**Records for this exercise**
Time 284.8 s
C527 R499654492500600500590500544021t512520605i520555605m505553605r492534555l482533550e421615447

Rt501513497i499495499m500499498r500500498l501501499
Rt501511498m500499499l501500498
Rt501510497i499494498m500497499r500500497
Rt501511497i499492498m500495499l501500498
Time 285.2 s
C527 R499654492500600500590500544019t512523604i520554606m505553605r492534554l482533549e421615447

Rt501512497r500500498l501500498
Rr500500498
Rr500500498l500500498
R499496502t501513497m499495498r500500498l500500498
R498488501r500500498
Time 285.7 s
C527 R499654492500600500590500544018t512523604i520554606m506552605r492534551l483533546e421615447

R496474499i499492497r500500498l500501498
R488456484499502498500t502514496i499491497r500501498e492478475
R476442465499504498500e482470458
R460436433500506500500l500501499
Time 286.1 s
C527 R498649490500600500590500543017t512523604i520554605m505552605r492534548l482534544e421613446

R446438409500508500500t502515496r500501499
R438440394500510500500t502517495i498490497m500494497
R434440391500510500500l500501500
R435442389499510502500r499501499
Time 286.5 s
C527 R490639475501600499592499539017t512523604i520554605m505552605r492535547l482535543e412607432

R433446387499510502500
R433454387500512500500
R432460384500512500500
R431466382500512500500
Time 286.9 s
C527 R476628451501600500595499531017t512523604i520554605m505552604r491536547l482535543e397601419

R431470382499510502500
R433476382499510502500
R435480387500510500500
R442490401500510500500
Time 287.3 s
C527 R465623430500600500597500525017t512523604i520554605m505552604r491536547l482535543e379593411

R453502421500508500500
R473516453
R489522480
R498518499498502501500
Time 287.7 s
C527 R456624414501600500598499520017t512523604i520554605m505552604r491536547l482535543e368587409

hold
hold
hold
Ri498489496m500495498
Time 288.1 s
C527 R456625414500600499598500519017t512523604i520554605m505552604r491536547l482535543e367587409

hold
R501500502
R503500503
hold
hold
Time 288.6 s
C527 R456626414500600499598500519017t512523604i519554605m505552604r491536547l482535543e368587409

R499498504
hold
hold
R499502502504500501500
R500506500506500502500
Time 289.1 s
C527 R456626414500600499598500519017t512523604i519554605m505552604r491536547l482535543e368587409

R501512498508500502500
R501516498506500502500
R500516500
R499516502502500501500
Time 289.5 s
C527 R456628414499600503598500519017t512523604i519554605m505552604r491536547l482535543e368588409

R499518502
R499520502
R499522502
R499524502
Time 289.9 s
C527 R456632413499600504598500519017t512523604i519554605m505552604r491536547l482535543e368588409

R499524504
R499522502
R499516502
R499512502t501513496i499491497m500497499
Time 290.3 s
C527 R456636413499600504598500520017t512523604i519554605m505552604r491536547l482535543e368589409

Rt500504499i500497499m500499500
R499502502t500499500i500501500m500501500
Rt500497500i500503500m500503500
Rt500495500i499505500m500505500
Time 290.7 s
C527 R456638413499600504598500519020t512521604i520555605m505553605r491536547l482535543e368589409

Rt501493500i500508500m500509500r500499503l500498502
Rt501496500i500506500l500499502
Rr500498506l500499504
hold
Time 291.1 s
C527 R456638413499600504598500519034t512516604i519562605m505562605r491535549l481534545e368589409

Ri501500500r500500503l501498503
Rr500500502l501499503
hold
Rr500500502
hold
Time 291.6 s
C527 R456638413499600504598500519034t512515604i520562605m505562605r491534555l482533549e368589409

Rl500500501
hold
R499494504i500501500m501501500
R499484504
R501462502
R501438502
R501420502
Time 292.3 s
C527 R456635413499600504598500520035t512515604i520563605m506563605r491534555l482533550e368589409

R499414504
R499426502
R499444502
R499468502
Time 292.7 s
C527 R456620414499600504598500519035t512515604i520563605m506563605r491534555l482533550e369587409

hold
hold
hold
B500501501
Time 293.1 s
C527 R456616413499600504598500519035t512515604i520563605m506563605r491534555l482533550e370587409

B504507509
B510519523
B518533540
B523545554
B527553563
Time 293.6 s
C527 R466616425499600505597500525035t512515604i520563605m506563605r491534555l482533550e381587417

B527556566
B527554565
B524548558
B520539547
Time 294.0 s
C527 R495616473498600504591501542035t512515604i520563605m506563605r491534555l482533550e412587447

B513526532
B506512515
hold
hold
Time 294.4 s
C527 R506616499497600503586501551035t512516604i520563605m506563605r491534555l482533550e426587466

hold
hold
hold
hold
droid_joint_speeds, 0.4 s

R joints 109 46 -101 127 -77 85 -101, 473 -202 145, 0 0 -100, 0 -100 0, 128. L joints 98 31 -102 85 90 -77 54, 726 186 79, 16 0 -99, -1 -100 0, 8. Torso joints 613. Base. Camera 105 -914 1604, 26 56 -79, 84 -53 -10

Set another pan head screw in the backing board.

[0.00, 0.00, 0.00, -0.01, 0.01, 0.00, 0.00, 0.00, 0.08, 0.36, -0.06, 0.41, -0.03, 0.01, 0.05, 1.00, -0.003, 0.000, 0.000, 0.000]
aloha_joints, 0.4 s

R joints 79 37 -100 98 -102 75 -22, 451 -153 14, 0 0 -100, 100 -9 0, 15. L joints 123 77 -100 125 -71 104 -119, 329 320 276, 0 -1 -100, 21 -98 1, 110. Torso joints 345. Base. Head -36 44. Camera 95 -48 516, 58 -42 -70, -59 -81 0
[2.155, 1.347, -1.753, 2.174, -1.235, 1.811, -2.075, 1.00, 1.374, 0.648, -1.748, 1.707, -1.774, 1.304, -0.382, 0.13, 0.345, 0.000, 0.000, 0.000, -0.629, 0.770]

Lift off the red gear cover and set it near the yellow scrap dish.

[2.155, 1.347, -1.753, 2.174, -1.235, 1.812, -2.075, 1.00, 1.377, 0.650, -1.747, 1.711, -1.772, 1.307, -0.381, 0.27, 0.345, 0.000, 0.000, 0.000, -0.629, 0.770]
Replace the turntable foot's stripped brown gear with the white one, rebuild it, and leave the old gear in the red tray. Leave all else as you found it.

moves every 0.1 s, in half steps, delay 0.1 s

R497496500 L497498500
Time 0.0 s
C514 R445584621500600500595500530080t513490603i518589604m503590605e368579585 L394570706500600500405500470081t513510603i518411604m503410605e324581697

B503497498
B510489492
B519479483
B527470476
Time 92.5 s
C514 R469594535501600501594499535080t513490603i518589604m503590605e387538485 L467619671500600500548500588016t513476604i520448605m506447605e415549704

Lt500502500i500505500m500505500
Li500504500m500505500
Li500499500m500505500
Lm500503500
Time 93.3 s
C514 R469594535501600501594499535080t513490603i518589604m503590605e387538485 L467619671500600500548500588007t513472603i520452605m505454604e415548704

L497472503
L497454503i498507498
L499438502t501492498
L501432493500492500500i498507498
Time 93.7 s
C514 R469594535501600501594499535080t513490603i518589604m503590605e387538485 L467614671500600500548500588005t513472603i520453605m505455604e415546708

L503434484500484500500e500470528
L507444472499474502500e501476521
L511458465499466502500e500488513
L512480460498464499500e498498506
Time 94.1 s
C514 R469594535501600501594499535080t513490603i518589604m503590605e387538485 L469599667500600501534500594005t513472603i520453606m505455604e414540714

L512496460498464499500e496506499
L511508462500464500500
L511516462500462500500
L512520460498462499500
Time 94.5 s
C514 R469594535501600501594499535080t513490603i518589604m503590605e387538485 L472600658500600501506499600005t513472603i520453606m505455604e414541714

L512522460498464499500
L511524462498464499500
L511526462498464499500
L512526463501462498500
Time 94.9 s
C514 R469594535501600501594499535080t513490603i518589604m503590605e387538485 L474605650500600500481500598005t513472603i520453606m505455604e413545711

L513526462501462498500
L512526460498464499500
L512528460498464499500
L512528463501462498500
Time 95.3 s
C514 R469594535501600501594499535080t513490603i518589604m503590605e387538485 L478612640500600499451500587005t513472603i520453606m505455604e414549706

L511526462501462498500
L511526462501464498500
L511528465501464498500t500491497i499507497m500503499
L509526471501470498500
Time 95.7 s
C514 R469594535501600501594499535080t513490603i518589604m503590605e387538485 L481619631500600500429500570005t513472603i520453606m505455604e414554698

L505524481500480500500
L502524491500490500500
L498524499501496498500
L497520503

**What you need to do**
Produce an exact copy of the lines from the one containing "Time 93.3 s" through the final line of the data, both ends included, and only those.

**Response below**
Time 93.3 s
C514 R469594535501600501594499535080t513490603i518589604m503590605e387538485 L467619671500600500548500588007t513472603i520452605m505454604e415548704

L497472503
L497454503i498507498
L499438502t501492498
L501432493500492500500i498507498
Time 93.7 s
C514 R469594535501600501594499535080t513490603i518589604m503590605e387538485 L467614671500600500548500588005t513472603i520453605m505455604e415546708

L503434484500484500500e500470528
L507444472499474502500e501476521
L511458465499466502500e500488513
L512480460498464499500e498498506
Time 94.1 s
C514 R469594535501600501594499535080t513490603i518589604m503590605e387538485 L469599667500600501534500594005t513472603i520453606m505455604e414540714

L512496460498464499500e496506499
L511508462500464500500
L511516462500462500500
L512520460498462499500
Time 94.5 s
C514 R469594535501600501594499535080t513490603i518589604m503590605e387538485 L472600658500600501506499600005t513472603i520453606m505455604e414541714

L512522460498464499500
L511524462498464499500
L511526462498464499500
L512526463501462498500
Time 94.9 s
C514 R469594535501600501594499535080t513490603i518589604m503590605e387538485 L474605650500600500481500598005t513472603i520453606m505455604e413545711

L513526462501462498500
L512526460498464499500
L512528460498464499500
L512528463501462498500
Time 95.3 s
C514 R469594535501600501594499535080t513490603i518589604m503590605e387538485 L478612640500600499451500587005t513472603i520453606m505455604e414549706

L511526462501462498500
L511526462501464498500
L511528465501464498500t500491497i499507497m500503499
L509526471501470498500
Time 95.7 s
C514 R469594535501600501594499535080t513490603i518589604m503590605e387538485 L481619631500600500429500570005t513472603i520453606m505455604e414554698

L505524481500480500500
L502524491500490500500
L498524499501496498500
L497520503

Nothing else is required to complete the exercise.